Eriospermum bayeri

Scientific classification
- Kingdom: Plantae
- Clade: Embryophytes
- Clade: Tracheophytes
- Clade: Angiosperms
- Clade: Monocots
- Order: Asparagales
- Family: Asparagaceae
- Subfamily: Convallarioideae
- Genus: Eriospermum
- Species: E. bayeri
- Binomial name: Eriospermum bayeri Perry

= Eriospermum bayeri =

- Authority: Perry

Species of flowering plant

Eriospermum bayeri is a species of geophytic plant of the genus Eriospermum, indigenous to the Western Cape Province, South Africa.

==Description==
This species has a single, erect, slender, lanceolate-attenuate, petiolate leaf (100mm x 25mm), which has slightly wavy margins. The leaf appears from April to October (southern hemisphere). The tuber is irregular or slightly pear-shaped.

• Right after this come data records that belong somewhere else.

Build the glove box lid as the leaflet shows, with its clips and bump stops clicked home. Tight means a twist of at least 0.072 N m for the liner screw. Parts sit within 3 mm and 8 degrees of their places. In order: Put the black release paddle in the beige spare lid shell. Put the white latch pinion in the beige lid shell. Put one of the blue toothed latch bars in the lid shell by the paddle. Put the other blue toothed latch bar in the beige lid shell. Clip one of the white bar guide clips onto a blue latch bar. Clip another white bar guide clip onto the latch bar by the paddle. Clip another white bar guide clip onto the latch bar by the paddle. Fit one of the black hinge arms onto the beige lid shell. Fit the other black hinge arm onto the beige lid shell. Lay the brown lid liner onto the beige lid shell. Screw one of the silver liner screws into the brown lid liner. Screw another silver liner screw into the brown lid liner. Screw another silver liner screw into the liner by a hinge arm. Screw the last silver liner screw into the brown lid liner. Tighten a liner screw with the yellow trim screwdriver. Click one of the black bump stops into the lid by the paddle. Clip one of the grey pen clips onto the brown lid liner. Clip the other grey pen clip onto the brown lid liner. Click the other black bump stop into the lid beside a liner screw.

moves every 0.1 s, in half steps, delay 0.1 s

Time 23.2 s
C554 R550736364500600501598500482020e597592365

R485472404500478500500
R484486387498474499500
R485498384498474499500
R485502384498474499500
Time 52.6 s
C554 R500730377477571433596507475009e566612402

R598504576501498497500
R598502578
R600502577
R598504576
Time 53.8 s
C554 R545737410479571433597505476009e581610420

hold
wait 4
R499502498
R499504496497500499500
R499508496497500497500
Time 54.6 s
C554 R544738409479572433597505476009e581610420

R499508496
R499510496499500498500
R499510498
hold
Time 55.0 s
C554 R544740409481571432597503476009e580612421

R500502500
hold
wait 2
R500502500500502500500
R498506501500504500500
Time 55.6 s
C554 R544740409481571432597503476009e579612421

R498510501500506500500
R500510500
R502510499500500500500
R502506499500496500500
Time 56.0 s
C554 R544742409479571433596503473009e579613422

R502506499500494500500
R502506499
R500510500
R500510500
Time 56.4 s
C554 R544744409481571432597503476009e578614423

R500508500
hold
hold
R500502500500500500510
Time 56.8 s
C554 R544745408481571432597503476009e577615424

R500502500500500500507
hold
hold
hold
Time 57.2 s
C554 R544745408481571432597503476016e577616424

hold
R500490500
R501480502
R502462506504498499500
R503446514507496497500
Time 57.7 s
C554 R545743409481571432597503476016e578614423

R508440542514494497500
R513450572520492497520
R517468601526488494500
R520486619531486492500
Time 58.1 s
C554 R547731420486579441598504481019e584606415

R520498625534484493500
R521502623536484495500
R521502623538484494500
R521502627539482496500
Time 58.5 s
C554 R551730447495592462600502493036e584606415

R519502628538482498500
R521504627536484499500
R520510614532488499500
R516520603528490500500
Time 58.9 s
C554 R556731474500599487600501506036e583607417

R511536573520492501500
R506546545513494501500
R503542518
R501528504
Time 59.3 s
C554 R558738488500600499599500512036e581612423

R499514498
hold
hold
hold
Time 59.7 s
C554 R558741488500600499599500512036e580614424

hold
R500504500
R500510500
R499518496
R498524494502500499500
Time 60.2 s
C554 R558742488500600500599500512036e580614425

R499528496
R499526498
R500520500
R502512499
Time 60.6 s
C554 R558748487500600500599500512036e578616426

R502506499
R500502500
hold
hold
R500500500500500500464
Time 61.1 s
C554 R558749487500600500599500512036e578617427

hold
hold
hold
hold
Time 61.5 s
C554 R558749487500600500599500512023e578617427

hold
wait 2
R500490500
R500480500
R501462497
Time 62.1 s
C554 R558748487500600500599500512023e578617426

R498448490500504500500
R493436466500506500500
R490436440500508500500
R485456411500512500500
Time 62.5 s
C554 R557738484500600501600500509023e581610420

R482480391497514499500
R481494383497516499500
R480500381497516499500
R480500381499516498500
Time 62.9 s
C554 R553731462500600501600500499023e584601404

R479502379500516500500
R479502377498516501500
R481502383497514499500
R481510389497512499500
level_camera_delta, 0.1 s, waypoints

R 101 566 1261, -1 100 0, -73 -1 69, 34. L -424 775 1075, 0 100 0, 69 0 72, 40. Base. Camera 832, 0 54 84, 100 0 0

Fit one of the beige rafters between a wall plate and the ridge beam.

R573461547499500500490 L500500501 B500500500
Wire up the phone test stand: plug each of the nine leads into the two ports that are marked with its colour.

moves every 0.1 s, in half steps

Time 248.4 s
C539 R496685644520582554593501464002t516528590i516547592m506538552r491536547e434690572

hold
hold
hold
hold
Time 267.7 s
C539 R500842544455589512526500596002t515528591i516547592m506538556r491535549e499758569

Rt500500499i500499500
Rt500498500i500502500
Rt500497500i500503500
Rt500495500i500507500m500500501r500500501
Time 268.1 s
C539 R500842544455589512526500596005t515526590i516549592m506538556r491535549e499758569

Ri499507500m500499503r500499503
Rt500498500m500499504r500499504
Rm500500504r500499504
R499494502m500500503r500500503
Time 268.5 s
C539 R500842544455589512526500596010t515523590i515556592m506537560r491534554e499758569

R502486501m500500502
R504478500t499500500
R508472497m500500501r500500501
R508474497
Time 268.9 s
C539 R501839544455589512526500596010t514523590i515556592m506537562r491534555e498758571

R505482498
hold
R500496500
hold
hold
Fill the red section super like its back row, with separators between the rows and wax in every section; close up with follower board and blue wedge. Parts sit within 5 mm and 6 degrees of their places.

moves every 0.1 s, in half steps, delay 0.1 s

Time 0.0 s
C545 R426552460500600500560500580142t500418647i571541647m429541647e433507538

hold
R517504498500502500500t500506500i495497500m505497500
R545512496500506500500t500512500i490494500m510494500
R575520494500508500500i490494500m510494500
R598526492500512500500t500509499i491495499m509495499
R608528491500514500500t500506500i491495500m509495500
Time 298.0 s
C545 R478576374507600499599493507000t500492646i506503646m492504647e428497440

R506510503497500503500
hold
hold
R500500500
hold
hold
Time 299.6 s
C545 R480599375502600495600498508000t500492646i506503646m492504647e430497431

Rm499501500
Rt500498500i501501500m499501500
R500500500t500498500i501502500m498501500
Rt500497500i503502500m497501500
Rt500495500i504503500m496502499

The flowers appear after the leaf is already dry, from March until May, on a thin, slender raceme.

===Related species===
This is one of several species that have slender, erect, lanceolate or linear leaves, including Eriospermum exile, Eriospermum graminifolium and Eriospermum lanceifolium.

Eriospermum lanceifolium also has an erect, lanceolate leaf, but its leaf is larger (160mm long; 48mm wide) than that of E.bayeri (100mm long; 25mm wide), and its leaf has a margin that is more strongly undulate, and often hairy. The leaf of Eriospermum lanceifolium is also a blue-green colour and has a leathery texture.

Vegetatively it resembles Eriospermum crispum, a species known only from Calitzdorp, but the lamina of the latter species is more firm and crisped.

==Distribution and habitat==
Eriospermum bayeri is indigenous to the south western Cape, in the Robertson Karoo, from Worcester eastwards into the western Little Karoo and northwards into the Tanqua Karoo.

It is usually found on low, flat but rocky terrain, usually on shale, often in shale renosterveld vegetation.